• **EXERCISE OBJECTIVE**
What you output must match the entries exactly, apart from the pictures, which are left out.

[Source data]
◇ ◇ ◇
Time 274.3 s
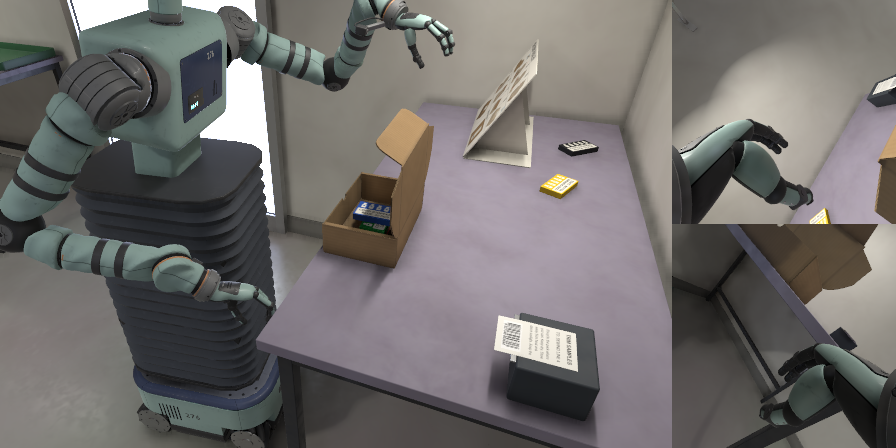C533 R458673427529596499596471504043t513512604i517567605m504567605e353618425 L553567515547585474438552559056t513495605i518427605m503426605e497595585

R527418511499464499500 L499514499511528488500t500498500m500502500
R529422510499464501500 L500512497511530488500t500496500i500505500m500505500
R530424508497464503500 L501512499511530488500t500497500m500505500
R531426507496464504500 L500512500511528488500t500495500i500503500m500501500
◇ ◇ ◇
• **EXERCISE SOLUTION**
Time 274.3 s
C533 R458673427529596499596471504043t513512604i517567605m504567605e353618425 L553567515547585474438552559056t513495605i518427605m503426605e497595585

R527418511499464499500 L499514499511528488500t500498500m500502500
R529422510499464501500 L500512497511530488500t500496500i500505500m500505500
R530424508497464503500 L501512499511530488500t500497500m500505500
R531426507496464504500 L500512500511528488500t500495500i500503500m500501500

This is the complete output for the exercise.